Primacy of European Law

Primacy of European Law

Primacy of Union Law Over National Law

Content about Primacy Of European Law from the publication “The ABC of European Union law” (2010, European Union) by Klaus-Dieter Borchardt.

The direct applicability of a provision of Union law leads to a second, equally fundamental question: what happens if a provision of Union law gives rise to direct rights and obligations for the Union citizen and thereby conflicts with a rule of national law?

Context of Primacy Of European Law in the European Union

Such a conflict between Union law and national law can be settled only if one gives way to the other. Union legislation contains no express provision on the question. None of the Union Treaties contains a provision stating, for example, that Union law overrides or is subordinate to national law. Nevertheless, the only way of settling conflicts between Union law and national law is to grant Union law primacy and allow it to supersede all national provisions that diverge from a Union rule and take their place in the national legal orders. After all, precious little would remain of the EU legal order if it were to be subordinated to national law. Union rules could be set aside by any national law. There would no longer be any question of the uniform and equal application of Union law in all Member States. Nor would the EU be able to perform the tasks entrusted to it by the Member States. The Union’s ability to function would be jeopardised, and the construction of a united Europe on which so many hopes rest would never be achieved.

More about Primacy Of European Law in the European Union

No such problem exists as regards the relationship between international law and national law. Given that international law does not become part of a country’s own legal order until it is absorbed by means of an act of incorporation or transposition, the issue of primacy is decided on the basis of national law alone. Depending on the order of precedence ascribed to international law by a national legal system, it may take precedence over constitutional law, be ranked between constitutional law and ordinary statutory law, or merely have the same status as statutory law.

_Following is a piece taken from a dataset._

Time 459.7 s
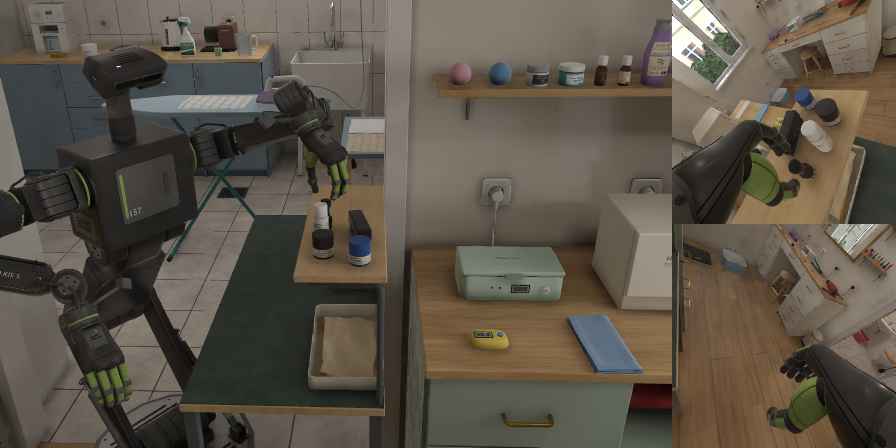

The relationship between incorporated or transposed international law and national law is determined by applying the rule under which the most recently enacted legal provisions prevail against those previously in place (lex posterior derogat legi priori). These national rules on conflict of laws do not, however, apply to the relationship between Union law and national law, because Union law does not form part of any national legal order. Any conflict between Union law and national law may only be settled on the basis of the EU legal order.

Other Aspects

Once again it fell to the Court of Justice, in view of these implications, to establish – despite opposition from several Member States – the principle of the primacy of Union law that is essential to the existence of the EU legal order. In so doing, it erected the second pillar of the EU legal order alongside direct applicability, which was to turn that legal order into a solid edifice at last.

Details

In Costa v ENEL, the Court made two important observations regarding the relationship between Union law and national law.

_The Member States have definitively transferred sovereign rights to a Community created by them and subsequent unilateral measures would be inconsistent with the concept of EU law.

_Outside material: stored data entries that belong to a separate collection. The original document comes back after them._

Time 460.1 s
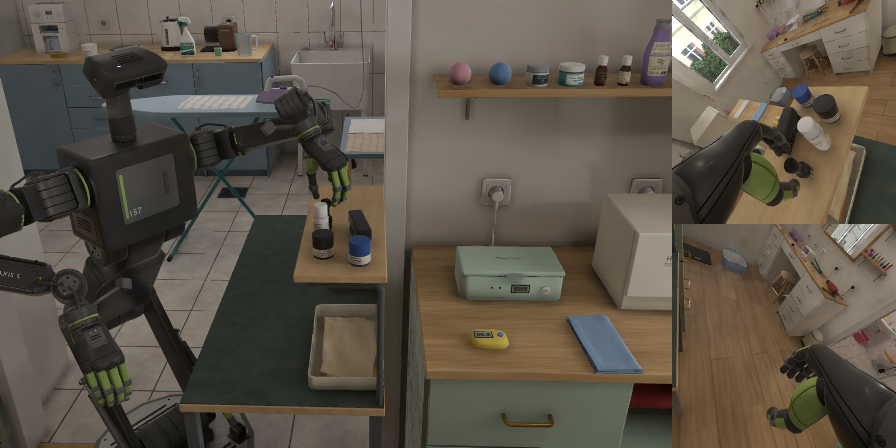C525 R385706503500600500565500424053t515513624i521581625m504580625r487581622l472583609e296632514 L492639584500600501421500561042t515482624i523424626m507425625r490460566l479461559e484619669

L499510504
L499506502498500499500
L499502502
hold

_ It is a principle of the Treaty that no Member State may call into question the status of Union law as a system uniformly and generally applicable throughout the EU.

Last Remarks

It follows from this that Union law, which was enacted in accordance with the powers laid down in the Treaties, has primacy over any conflicting law of the Member States. Not only is it stronger than earlier national law, but it also has a limiting effect on laws adopted subsequently.

Ultimately, the Court did not in its judgment call into question the nationalisation of the Italian electricity industry, but it quite emphatically established the primacy of Union law over national law.

The legal consequence of this rule of precedence is that, in the event of a conflict of laws, national law which is in contravention of Union law ceases to apply and no new national legislation may be introduced unless it is compatible with Union law.

The Court has since consistently upheld this finding and has, in fact, developed it further in one respect. Whereas the Costa judgment was concerned only with the question of the primacy of Union law over ordinary national laws, the Court confirmed the principle of primacy also with regard to the relationship between Union law and national constitutional law. After initial hesitation, national courts in principle accepted the interpretation of the Court of Justice. In the Netherlands, no difficulties could arise anyway, because the primacy of Treaty law over national statute law is expressly laid down in the constitution (Articles 65 to 67). In the other Member States, the principle of the primacy of Union law over national law has likewise been recognised by national courts. However, the constitutional courts of Germany and Italy initially refused to accept the primacy of Union law over national constitutional law, in particular regarding the guaranteed protection of fundamental rights. They withdrew their objections only after the protection of fundamental rights in the EU legal order had reached a standard that corresponded in essence to that of their national constitutions. However, Germany’s Federal Constitutional Court continues to entertain misgivings about further integration, as it has made quite clear in its judgments on the Treaty of Maastricht and, more recently, the Treaty of Lisbon.